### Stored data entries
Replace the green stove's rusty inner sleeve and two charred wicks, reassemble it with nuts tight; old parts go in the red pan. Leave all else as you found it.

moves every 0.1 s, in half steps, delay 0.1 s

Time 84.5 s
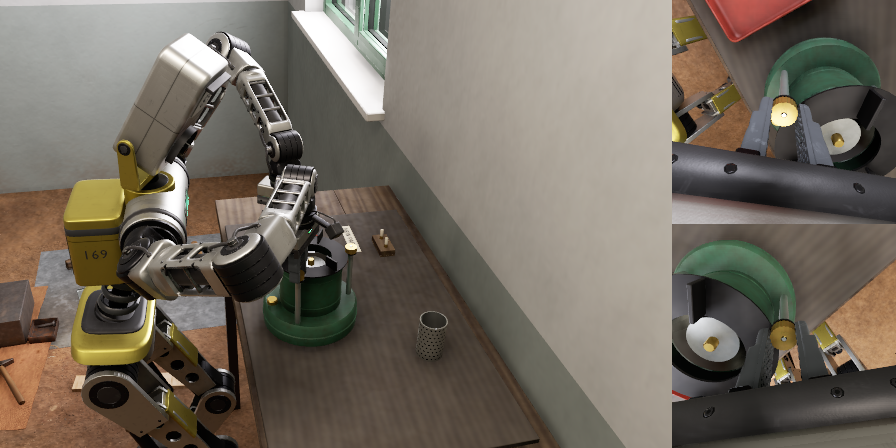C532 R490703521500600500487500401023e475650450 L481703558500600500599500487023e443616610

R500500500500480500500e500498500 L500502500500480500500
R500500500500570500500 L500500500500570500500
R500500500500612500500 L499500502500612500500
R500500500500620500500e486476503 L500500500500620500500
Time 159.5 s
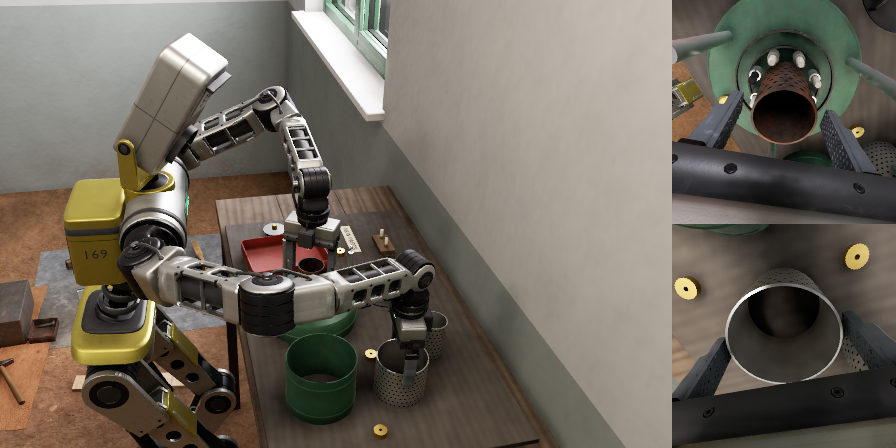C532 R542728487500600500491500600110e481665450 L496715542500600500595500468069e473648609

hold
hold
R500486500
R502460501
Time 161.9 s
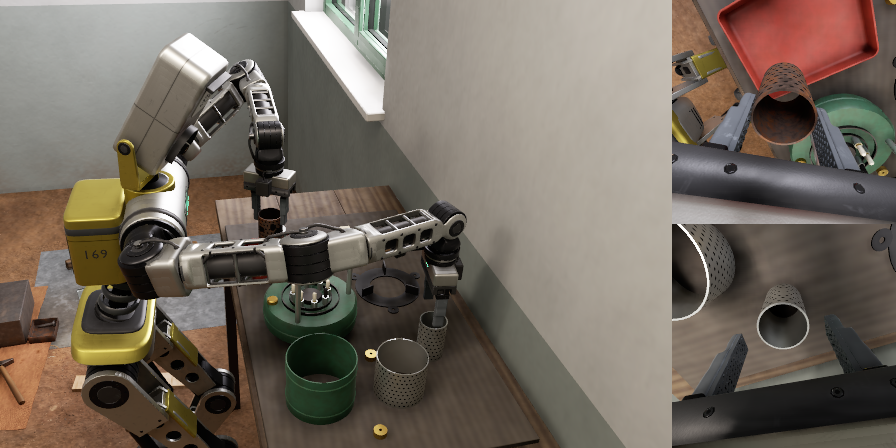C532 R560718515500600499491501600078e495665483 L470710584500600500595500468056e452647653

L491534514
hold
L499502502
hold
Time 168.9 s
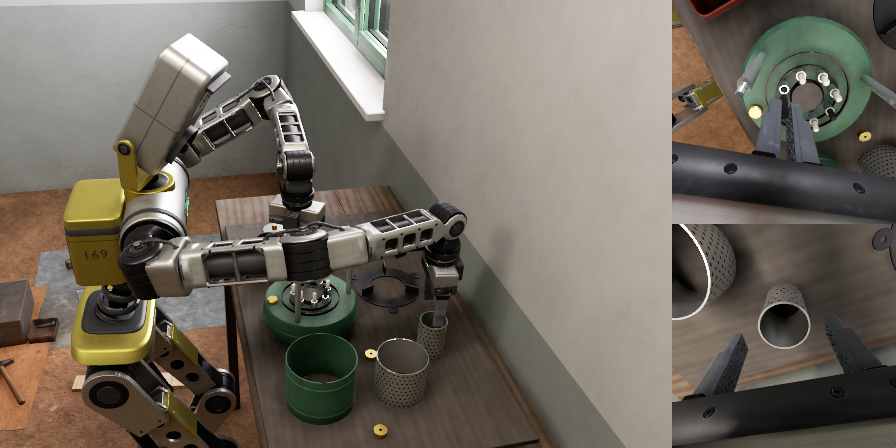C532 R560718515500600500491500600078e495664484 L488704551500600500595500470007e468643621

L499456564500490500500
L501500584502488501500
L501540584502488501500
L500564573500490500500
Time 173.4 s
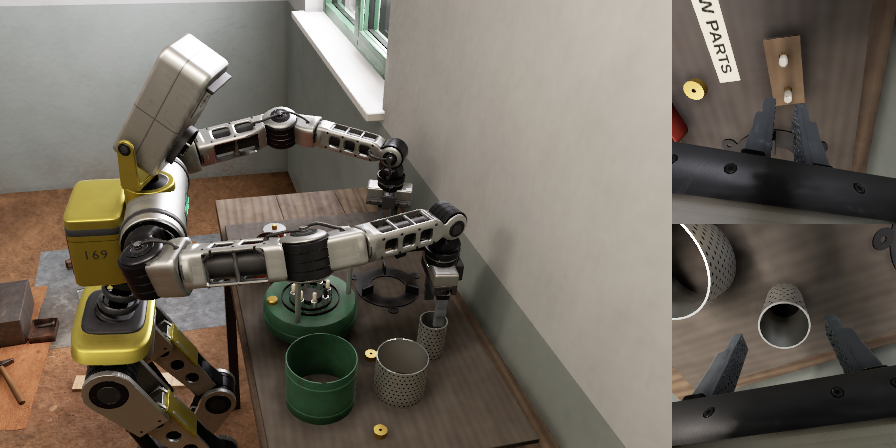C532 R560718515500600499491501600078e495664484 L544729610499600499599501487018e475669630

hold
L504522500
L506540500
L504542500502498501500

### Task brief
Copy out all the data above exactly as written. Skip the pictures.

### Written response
Replace the green stove's rusty inner sleeve and two charred wicks, reassemble it with nuts tight; old parts go in the red pan. Leave all else as you found it.

moves every 0.1 s, in half steps, delay 0.1 s

Time 84.5 s
C532 R490703521500600500487500401023e475650450 L481703558500600500599500487023e443616610

R500500500500480500500e500498500 L500502500500480500500
R500500500500570500500 L500500500500570500500
R500500500500612500500 L499500502500612500500
R500500500500620500500e486476503 L500500500500620500500
Time 159.5 s
C532 R542728487500600500491500600110e481665450 L496715542500600500595500468069e473648609

hold
hold
R500486500
R502460501
Time 161.9 s
C532 R560718515500600499491501600078e495665483 L470710584500600500595500468056e452647653

L491534514
hold
L499502502
hold
Time 168.9 s
C532 R560718515500600500491500600078e495664484 L488704551500600500595500470007e468643621

L499456564500490500500
L501500584502488501500
L501540584502488501500
L500564573500490500500
Time 173.4 s
C532 R560718515500600499491501600078e495664484 L544729610499600499599501487018e475669630

hold
L504522500
L506540500
L504542500502498501500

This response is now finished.